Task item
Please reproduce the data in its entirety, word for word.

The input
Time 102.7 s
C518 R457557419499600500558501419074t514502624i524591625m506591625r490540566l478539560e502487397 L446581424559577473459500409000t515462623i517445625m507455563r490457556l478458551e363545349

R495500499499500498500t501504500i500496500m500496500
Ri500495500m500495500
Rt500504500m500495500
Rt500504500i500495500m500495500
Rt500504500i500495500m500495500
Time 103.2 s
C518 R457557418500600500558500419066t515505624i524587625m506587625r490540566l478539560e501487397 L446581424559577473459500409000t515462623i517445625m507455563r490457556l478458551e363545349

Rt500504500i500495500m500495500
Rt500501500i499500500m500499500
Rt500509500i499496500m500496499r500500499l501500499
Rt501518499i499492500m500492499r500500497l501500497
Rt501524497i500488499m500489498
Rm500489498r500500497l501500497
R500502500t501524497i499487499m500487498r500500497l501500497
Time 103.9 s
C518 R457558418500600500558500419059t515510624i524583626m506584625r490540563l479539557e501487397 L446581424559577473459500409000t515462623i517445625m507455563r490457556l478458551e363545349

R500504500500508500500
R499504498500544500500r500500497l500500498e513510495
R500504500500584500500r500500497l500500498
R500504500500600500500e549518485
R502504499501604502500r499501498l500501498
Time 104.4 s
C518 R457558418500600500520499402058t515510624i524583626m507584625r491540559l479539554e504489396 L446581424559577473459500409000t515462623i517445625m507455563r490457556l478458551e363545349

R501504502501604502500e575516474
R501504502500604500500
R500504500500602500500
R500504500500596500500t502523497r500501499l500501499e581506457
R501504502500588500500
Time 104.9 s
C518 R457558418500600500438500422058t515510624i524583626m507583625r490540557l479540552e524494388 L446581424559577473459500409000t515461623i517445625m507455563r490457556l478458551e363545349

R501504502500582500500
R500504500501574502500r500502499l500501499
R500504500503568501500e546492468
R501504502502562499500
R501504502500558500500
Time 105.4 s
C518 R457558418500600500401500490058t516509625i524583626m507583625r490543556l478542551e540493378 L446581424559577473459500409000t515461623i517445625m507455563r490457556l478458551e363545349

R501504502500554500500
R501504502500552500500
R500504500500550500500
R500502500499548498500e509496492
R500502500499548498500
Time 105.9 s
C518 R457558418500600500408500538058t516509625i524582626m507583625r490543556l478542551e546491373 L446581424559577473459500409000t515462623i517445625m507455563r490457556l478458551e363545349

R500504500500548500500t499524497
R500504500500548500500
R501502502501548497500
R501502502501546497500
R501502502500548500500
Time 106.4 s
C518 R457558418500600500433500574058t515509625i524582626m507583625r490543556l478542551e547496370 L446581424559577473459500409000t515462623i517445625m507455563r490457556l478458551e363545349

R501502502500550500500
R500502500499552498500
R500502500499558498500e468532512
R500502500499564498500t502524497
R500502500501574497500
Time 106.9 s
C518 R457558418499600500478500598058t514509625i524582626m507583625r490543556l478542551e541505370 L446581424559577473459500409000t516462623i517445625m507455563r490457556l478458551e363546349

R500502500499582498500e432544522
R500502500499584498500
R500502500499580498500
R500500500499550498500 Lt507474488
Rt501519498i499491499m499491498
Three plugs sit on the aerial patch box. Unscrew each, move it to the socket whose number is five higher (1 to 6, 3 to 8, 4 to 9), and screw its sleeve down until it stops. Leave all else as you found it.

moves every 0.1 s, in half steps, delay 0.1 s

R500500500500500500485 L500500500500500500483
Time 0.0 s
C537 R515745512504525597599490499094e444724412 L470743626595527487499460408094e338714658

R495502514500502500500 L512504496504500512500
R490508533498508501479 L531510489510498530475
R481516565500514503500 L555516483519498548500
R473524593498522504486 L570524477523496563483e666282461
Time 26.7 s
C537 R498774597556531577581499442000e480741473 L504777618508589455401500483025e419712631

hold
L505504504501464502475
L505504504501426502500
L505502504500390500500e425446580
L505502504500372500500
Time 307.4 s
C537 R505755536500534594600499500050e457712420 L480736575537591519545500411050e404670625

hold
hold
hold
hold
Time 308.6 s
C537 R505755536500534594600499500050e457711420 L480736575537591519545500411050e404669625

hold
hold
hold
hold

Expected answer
Time 102.7 s
C518 R457557419499600500558501419074t514502624i524591625m506591625r490540566l478539560e502487397 L446581424559577473459500409000t515462623i517445625m507455563r490457556l478458551e363545349

R495500499499500498500t501504500i500496500m500496500
Ri500495500m500495500
Rt500504500m500495500
Rt500504500i500495500m500495500
Rt500504500i500495500m500495500
Time 103.2 s
C518 R457557418500600500558500419066t515505624i524587625m506587625r490540566l478539560e501487397 L446581424559577473459500409000t515462623i517445625m507455563r490457556l478458551e363545349

Rt500504500i500495500m500495500
Rt500501500i499500500m500499500
Rt500509500i499496500m500496499r500500499l501500499
Rt501518499i499492500m500492499r500500497l501500497
Rt501524497i500488499m500489498
Rm500489498r500500497l501500497
R500502500t501524497i499487499m500487498r500500497l501500497
Time 103.9 s
C518 R457558418500600500558500419059t515510624i524583626m506584625r490540563l479539557e501487397 L446581424559577473459500409000t515462623i517445625m507455563r490457556l478458551e363545349

R500504500500508500500
R499504498500544500500r500500497l500500498e513510495
R500504500500584500500r500500497l500500498
R500504500500600500500e549518485
R502504499501604502500r499501498l500501498
Time 104.4 s
C518 R457558418500600500520499402058t515510624i524583626m507584625r491540559l479539554e504489396 L446581424559577473459500409000t515462623i517445625m507455563r490457556l478458551e363545349

R501504502501604502500e575516474
R501504502500604500500
R500504500500602500500
R500504500500596500500t502523497r500501499l500501499e581506457
R501504502500588500500
Time 104.9 s
C518 R457558418500600500438500422058t515510624i524583626m507583625r490540557l479540552e524494388 L446581424559577473459500409000t515461623i517445625m507455563r490457556l478458551e363545349

R501504502500582500500
R500504500501574502500r500502499l500501499
R500504500503568501500e546492468
R501504502502562499500
R501504502500558500500
Time 105.4 s
C518 R457558418500600500401500490058t516509625i524583626m507583625r490543556l478542551e540493378 L446581424559577473459500409000t515461623i517445625m507455563r490457556l478458551e363545349

R501504502500554500500
R501504502500552500500
R500504500500550500500
R500502500499548498500e509496492
R500502500499548498500
Time 105.9 s
C518 R457558418500600500408500538058t516509625i524582626m507583625r490543556l478542551e546491373 L446581424559577473459500409000t515462623i517445625m507455563r490457556l478458551e363545349

R500504500500548500500t499524497
R500504500500548500500
R501502502501548497500
R501502502501546497500
R501502502500548500500
Time 106.4 s
C518 R457558418500600500433500574058t515509625i524582626m507583625r490543556l478542551e547496370 L446581424559577473459500409000t515462623i517445625m507455563r490457556l478458551e363545349

R501502502500550500500
R500502500499552498500
R500502500499558498500e468532512
R500502500499564498500t502524497
R500502500501574497500
Time 106.9 s
C518 R457558418499600500478500598058t514509625i524582626m507583625r490543556l478542551e541505370 L446581424559577473459500409000t516462623i517445625m507455563r490457556l478458551e363546349

R500502500499582498500e432544522
R500502500499584498500
R500502500499580498500
R500500500499550498500 Lt507474488
Rt501519498i499491499m499491498
Three plugs sit on the aerial patch box. Unscrew each, move it to the socket whose number is five higher (1 to 6, 3 to 8, 4 to 9), and screw its sleeve down until it stops. Leave all else as you found it.

moves every 0.1 s, in half steps, delay 0.1 s

R500500500500500500485 L500500500500500500483
Time 0.0 s
C537 R515745512504525597599490499094e444724412 L470743626595527487499460408094e338714658

R495502514500502500500 L512504496504500512500
R490508533498508501479 L531510489510498530475
R481516565500514503500 L555516483519498548500
R473524593498522504486 L570524477523496563483e666282461
Time 26.7 s
C537 R498774597556531577581499442000e480741473 L504777618508589455401500483025e419712631

hold
L505504504501464502475
L505504504501426502500
L505502504500390500500e425446580
L505502504500372500500
Time 307.4 s
C537 R505755536500534594600499500050e457712420 L480736575537591519545500411050e404670625

hold
hold
hold
hold
Time 308.6 s
C537 R505755536500534594600499500050e457711420 L480736575537591519545500411050e404669625

hold
hold
hold
hold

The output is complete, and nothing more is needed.